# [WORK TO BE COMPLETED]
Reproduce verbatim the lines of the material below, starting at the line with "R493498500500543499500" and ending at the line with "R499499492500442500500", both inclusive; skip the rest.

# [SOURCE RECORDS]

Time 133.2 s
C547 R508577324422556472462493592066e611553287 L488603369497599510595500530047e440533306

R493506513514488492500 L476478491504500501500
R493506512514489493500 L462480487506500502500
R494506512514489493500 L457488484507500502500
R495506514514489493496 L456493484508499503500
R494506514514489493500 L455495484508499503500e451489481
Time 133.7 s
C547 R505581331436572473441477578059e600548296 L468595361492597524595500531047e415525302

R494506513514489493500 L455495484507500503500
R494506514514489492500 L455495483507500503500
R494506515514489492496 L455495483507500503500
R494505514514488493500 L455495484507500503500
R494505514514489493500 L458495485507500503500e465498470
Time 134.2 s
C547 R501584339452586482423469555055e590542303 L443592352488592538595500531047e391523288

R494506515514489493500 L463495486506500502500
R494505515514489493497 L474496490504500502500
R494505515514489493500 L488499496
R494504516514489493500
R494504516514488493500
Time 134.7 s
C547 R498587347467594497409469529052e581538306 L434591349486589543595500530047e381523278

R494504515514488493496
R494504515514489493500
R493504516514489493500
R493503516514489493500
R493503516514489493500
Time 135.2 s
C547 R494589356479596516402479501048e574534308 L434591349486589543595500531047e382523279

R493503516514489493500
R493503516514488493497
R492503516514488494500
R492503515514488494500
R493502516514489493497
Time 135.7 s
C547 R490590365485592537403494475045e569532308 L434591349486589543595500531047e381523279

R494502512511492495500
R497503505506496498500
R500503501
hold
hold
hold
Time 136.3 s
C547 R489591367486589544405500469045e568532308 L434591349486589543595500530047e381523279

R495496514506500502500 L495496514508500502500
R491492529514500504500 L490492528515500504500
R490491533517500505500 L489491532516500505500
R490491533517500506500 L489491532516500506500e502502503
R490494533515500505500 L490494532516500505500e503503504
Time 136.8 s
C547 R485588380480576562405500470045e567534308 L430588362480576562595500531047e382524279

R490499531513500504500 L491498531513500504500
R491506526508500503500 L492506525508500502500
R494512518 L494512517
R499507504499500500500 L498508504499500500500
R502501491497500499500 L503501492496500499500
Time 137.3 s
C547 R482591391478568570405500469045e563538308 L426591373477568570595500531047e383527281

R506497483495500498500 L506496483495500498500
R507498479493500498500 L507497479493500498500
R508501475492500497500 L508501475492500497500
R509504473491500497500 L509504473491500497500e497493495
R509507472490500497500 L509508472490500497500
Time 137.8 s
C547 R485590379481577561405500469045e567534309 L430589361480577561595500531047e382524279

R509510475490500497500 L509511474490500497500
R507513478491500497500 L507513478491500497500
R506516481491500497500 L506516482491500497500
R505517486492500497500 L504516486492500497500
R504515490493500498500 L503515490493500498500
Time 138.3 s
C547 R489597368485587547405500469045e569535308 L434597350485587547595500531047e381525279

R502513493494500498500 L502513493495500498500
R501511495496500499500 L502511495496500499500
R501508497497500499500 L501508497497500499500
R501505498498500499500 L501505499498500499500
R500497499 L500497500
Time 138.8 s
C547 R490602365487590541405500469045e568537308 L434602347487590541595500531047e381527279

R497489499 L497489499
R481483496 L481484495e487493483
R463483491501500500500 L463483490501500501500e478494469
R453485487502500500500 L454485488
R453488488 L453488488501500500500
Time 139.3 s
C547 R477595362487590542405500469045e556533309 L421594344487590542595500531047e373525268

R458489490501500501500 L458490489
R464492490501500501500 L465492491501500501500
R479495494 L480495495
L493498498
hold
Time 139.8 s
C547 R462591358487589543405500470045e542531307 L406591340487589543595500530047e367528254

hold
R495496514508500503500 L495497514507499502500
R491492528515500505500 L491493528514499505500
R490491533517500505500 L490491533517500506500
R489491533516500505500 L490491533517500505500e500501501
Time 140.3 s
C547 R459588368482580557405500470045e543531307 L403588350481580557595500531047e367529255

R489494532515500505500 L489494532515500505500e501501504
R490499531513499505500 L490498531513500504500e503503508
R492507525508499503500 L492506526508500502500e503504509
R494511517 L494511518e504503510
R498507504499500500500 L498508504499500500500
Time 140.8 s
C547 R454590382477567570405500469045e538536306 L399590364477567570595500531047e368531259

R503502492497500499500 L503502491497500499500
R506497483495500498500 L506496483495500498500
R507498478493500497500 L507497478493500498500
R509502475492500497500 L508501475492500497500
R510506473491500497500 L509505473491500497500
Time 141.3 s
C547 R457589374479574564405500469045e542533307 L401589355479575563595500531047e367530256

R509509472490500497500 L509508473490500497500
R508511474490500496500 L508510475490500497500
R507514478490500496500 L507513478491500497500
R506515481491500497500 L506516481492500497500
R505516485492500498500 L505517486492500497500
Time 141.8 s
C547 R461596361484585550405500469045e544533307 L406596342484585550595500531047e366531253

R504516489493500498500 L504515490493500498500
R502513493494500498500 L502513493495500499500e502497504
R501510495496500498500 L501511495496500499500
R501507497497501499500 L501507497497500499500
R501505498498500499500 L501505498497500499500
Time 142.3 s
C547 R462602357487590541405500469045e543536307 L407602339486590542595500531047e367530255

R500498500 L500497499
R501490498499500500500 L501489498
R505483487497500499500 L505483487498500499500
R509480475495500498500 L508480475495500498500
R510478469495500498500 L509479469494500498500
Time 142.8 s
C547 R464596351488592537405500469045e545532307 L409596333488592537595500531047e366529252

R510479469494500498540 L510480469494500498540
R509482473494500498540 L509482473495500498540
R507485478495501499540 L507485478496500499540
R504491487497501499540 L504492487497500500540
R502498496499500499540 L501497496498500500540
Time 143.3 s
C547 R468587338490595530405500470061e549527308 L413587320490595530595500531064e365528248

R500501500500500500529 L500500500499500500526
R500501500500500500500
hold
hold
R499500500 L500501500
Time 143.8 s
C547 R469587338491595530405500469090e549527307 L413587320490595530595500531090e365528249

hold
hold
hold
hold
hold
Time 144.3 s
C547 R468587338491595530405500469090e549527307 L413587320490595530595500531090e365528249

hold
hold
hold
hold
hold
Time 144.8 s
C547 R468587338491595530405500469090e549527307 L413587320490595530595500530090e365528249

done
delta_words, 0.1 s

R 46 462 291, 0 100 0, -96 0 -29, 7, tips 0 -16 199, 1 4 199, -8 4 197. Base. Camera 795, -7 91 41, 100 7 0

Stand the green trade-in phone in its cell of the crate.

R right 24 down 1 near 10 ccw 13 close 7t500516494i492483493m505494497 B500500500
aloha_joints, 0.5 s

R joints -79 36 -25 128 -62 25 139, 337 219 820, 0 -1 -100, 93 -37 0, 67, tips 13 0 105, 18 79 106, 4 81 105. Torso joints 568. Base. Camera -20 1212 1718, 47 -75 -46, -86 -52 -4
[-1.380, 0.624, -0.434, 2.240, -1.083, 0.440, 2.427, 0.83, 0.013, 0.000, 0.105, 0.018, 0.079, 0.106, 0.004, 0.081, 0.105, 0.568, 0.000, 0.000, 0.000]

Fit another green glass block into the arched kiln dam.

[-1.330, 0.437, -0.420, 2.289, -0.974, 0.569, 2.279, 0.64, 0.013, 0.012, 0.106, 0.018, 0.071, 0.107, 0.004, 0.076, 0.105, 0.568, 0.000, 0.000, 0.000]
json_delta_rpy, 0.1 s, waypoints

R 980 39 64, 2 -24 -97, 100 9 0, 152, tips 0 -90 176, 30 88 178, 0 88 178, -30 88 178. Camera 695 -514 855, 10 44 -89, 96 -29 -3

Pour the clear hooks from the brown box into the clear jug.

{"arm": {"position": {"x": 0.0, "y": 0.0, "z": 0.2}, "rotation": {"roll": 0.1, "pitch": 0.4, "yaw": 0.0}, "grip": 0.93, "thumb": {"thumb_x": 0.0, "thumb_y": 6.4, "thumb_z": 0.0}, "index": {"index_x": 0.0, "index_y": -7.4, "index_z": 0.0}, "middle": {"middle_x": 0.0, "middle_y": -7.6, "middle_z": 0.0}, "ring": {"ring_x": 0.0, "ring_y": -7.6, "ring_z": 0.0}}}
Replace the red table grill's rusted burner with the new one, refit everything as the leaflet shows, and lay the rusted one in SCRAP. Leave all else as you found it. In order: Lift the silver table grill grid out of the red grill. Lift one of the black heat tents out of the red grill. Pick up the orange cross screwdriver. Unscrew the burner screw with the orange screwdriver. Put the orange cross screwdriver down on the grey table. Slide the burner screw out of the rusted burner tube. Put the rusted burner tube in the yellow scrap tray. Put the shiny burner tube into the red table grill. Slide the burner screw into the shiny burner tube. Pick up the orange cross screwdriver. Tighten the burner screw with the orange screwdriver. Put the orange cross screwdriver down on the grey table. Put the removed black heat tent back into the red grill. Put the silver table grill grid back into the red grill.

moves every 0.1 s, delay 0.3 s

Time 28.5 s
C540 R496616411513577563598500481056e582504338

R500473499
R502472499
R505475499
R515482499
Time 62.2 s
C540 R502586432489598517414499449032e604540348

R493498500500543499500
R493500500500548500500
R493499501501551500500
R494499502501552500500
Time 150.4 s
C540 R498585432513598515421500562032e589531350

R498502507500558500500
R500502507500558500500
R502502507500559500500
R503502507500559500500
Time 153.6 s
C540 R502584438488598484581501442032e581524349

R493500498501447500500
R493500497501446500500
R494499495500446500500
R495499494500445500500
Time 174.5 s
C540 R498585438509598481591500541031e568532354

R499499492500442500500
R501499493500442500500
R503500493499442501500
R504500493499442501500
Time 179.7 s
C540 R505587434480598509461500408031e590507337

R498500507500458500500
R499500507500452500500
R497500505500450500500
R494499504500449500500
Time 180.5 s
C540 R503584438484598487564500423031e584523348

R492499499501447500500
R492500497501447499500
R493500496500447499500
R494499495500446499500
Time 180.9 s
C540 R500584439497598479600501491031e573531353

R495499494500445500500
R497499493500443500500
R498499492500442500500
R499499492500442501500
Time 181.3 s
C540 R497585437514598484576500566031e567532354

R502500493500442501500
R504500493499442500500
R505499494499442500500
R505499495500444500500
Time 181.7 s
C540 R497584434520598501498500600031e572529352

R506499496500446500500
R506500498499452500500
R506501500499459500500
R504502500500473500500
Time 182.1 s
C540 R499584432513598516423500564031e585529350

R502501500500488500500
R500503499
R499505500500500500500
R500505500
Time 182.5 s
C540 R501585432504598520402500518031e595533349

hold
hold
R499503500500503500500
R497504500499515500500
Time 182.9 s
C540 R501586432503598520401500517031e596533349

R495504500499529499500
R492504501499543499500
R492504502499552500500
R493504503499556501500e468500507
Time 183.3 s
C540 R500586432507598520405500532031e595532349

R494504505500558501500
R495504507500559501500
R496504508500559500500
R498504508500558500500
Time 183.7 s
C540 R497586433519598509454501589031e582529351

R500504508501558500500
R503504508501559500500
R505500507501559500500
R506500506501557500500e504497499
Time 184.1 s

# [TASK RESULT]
R493498500500543499500
R493500500500548500500
R493499501501551500500
R494499502501552500500
Time 150.4 s
C540 R498585432513598515421500562032e589531350

R498502507500558500500
R500502507500558500500
R502502507500559500500
R503502507500559500500
Time 153.6 s
C540 R502584438488598484581501442032e581524349

R493500498501447500500
R493500497501446500500
R494499495500446500500
R495499494500445500500
Time 174.5 s
C540 R498585438509598481591500541031e568532354

R499499492500442500500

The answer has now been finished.